Finding your Home Waters with the Big Here Quiz
Start your journey to find your home waters by grounding yourself on your home planet.
If two fly anglers meet in a strange fishy corner of the planet, one question will invariably be asked:
What are your home waters?
I may have already asked you. It's a question I ask in my introductory notes to new CFS members, and in our classroom introductions.
It's a question that established our most popular Freshwater Trust T-shirt design. And, it's a question I'd like you to try and come up with an answer to, through your angling practice, or just in life.
Exploring from your couch
If you aren't sure about your home waters yet, don't fret. This isn't something you have to have fished for decades to establish. But, it does require a little bit of getting-to-know-you, specifically getting to know where you are on the planet.
Yes, one part of finding your home waters where you're building your angling practice requires fishing. And maybe even auditioning between a few possible home waters to see which one you like good enough to adopt.
Here's one thing that's cool: Your home waters doesn't have to be the closest one, just the one you like fishing, and being around, most.
But, we can do a significant amount of finding out just by thinking about where we live, and relating to some of the critical natural and infrastructural processes that keep things going, civilization and natural-resources wise.
A divining rod for finding home waters
One tool we use to help us on this quest came to me courtesy technologist and thinker Kevin Kelly. Kevin has built a compendium of what he calls "Cool Tools" over the past several decades. He's got a book of the same name tat's worth tracking down. His tool of choice when it comes to finding your place in the world is The Big Here Quiz, something he adapted with some help based on the work of a naturalist named Peter Warshall. Here's what Kevin writes:
You live in the big here. Wherever you live, your tiny spot is deeply intertwined within a larger place, imbedded fractal-like into a whole system called a watershed, which is itself integrated with other watersheds into a tightly interdependent biome. At the ultimate level, your home is a cell in an organism called a planet. All these levels interconnect. What do you know about the dynamics of this larger system around you? Most of us are ignorant of this matrix. But it is the biggest interactive game there is. Hacking it is both fun and vital.
Here's the quiz, as Kevin writes, "30 questions to elevate your awareness (and literacy) of the greater place in which you live"
Members can find my guesses at the answers, for where I live (about a mile from the Columbia River, in its drainage, in the Cascadia bioregion, of the North Pacific Rim of the Pacific Basin of Planet Earth) and the more-thoroughly-researched corrections below.
- Point north.
- What time is sunset today?
- Trace the water you drink from rainfall to your tap.
- When you flush, where do the solids go? What happens to the waste water?
- How many feet (meters) above sea level are you?
- What spring wildflower is consistently among the first to bloom here?

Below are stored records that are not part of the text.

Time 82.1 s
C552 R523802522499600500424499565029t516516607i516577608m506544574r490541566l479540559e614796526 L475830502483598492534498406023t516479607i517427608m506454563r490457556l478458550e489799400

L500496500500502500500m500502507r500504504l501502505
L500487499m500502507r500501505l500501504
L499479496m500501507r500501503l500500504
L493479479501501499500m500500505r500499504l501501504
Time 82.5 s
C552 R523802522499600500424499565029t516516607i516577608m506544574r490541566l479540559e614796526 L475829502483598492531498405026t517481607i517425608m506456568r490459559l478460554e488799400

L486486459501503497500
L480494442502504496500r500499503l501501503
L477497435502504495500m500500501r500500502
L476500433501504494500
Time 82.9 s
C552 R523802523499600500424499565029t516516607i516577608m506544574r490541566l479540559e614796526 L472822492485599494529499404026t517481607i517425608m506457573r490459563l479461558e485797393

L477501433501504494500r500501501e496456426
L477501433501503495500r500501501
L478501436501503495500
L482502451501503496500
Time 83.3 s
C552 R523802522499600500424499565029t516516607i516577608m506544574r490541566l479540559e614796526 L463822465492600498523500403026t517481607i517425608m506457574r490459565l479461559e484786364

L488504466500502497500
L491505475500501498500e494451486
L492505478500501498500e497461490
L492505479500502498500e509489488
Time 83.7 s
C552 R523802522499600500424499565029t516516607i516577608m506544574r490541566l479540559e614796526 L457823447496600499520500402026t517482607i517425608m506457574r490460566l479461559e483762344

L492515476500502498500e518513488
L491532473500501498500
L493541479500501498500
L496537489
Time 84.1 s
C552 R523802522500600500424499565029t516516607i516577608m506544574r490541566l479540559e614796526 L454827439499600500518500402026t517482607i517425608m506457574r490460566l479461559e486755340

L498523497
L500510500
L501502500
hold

- How far do you have to travel before you reach a different watershed? Can you draw the boundaries of yours?
- Is the soil under your feet, more clay, sand, rock or silt?
- Before your tribe lived here, what did the previous inhabitants eat and how did they sustain themselves?
- Name five native edible plants in your neighborhood and the season(s) they are available.
- From what direction do storms generally come?
- Where does your garbage go?
- How many people live in your watershed?
- Who uses the paper/plastic you recycle from your neighborhood?
- Point to where the sun sets on the equinox. How about sunrise on the summer solstice?
- Where is the nearest earthquake fault? When did it last move?
- Right here, where you are, how deep do you have to drill before you reach water?
- Which (if any) geological features in your watershed are, or were, especially respected by your community, or considered sacred, now or in the past?
- How many days is the growing season here (from frost to frost)?
- Name five birds that live here. Which are migratory and which stay put?
- What was the total rainfall here last year?
- Where does the pollution in your air come from?
- If you live near the ocean, when is high tide today?
- What primary geological processes or events shaped the land here?
- Name three wild species that were not found here 500 years ago. Name one exotic species that has appeared in the last 5 years.
- What minerals are found in the ground here that are (or were) economically valuable?
- Where does your electric power come from and how is it generated?
- After the rain runs off your roof, where does it go?
- Where is the nearest wilderness? When was the last time a fire burned through it?
- How many days till the moon is full?
The Bigger Here Bonus Questions:
- What species once found here are known to have gone extinct?
- What other cities or landscape features on the planet share your latitude?
- What was the dominant land cover plant here 10,000 years ago?
- Name two places on different continents that have similar sunshine/rainfall/wind and temperature patterns to here.